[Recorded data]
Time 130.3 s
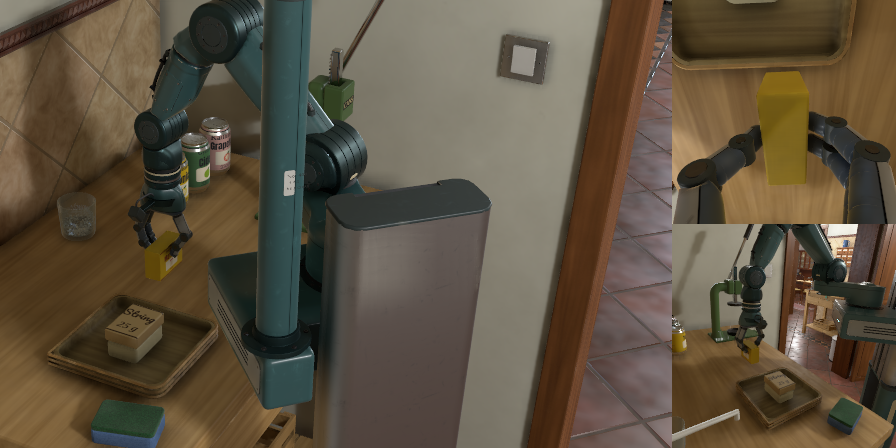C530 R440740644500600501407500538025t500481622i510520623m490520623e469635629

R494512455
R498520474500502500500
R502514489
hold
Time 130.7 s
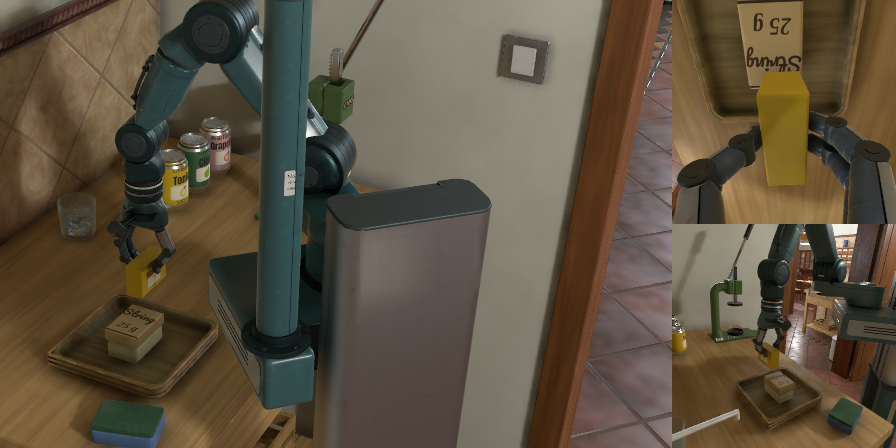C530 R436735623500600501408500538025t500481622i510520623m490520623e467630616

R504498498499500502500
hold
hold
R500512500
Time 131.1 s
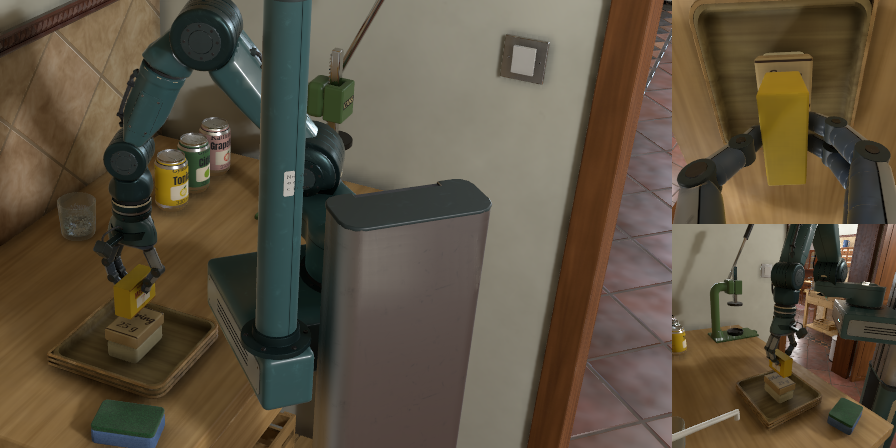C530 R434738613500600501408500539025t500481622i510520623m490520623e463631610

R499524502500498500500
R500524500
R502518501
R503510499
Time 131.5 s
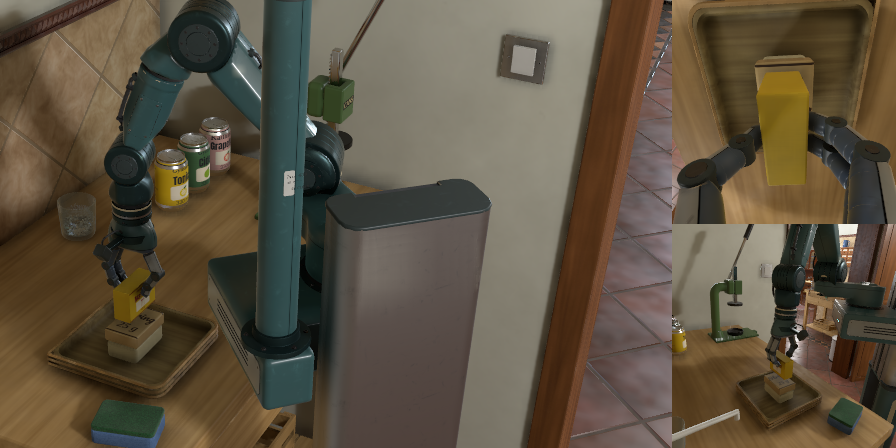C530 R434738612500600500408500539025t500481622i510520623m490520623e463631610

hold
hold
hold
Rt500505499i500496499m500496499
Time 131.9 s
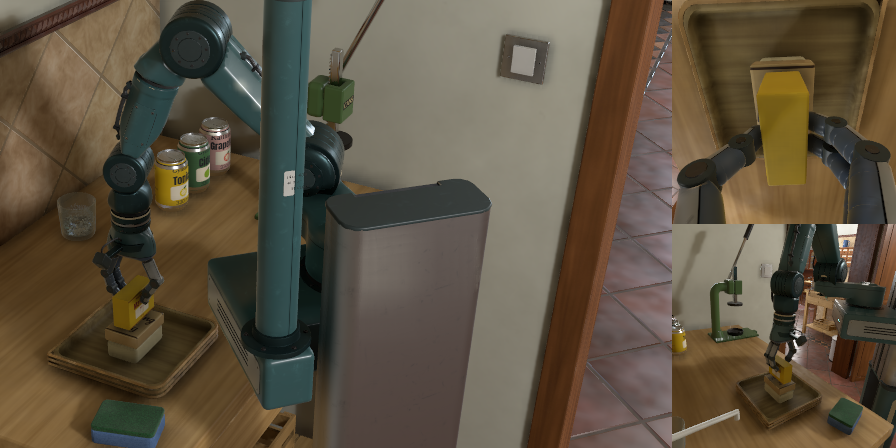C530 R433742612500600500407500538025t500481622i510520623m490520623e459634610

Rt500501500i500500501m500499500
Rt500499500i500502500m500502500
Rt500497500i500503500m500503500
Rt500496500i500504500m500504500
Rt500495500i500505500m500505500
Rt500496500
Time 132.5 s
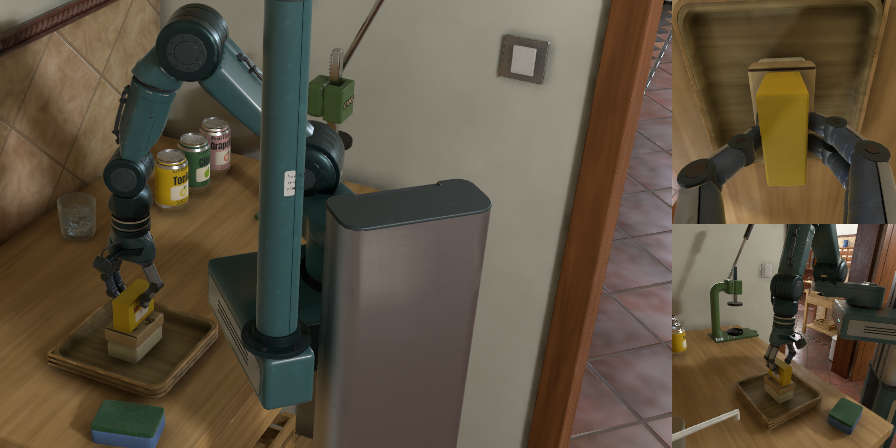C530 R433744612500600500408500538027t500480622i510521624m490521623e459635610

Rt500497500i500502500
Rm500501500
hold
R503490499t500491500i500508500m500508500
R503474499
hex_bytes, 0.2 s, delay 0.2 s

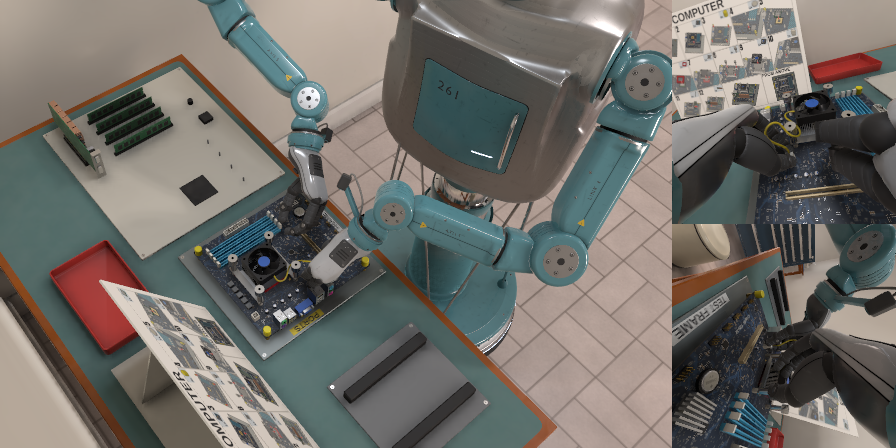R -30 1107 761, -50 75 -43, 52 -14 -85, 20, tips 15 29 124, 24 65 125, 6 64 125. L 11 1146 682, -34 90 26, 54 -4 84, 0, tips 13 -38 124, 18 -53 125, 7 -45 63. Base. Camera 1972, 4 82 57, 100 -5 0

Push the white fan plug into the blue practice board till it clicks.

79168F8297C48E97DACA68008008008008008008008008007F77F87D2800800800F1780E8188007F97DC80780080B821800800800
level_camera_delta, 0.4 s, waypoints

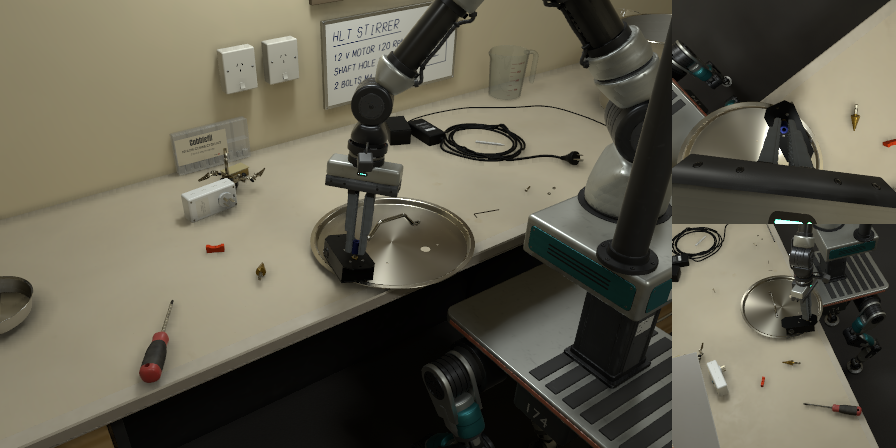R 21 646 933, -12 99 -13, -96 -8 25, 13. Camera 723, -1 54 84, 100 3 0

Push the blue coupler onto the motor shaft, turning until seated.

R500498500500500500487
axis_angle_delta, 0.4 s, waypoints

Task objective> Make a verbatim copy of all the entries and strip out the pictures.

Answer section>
Time 130.3 s
C530 R440740644500600501407500538025t500481622i510520623m490520623e469635629

R494512455
R498520474500502500500
R502514489
hold
Time 130.7 s
C530 R436735623500600501408500538025t500481622i510520623m490520623e467630616

R504498498499500502500
hold
hold
R500512500
Time 131.1 s
C530 R434738613500600501408500539025t500481622i510520623m490520623e463631610

R499524502500498500500
R500524500
R502518501
R503510499
Time 131.5 s
C530 R434738612500600500408500539025t500481622i510520623m490520623e463631610

hold
hold
hold
Rt500505499i500496499m500496499
Time 131.9 s
C530 R433742612500600500407500538025t500481622i510520623m490520623e459634610

Rt500501500i500500501m500499500
Rt500499500i500502500m500502500
Rt500497500i500503500m500503500
Rt500496500i500504500m500504500
Rt500495500i500505500m500505500
Rt500496500
Time 132.5 s
C530 R433744612500600500408500538027t500480622i510521624m490521623e459635610

Rt500497500i500502500
Rm500501500
hold
R503490499t500491500i500508500m500508500
R503474499
hex_bytes, 0.2 s, delay 0.2 s

R -30 1107 761, -50 75 -43, 52 -14 -85, 20, tips 15 29 124, 24 65 125, 6 64 125. L 11 1146 682, -34 90 26, 54 -4 84, 0, tips 13 -38 124, 18 -53 125, 7 -45 63. Base. Camera 1972, 4 82 57, 100 -5 0

Push the white fan plug into the blue practice board till it clicks.

79168F8297C48E97DACA68008008008008008008008008007F77F87D2800800800F1780E8188007F97DC80780080B821800800800
level_camera_delta, 0.4 s, waypoints

R 21 646 933, -12 99 -13, -96 -8 25, 13. Camera 723, -1 54 84, 100 3 0

Push the blue coupler onto the motor shaft, turning until seated.

R500498500500500500487
axis_angle_delta, 0.4 s, waypoints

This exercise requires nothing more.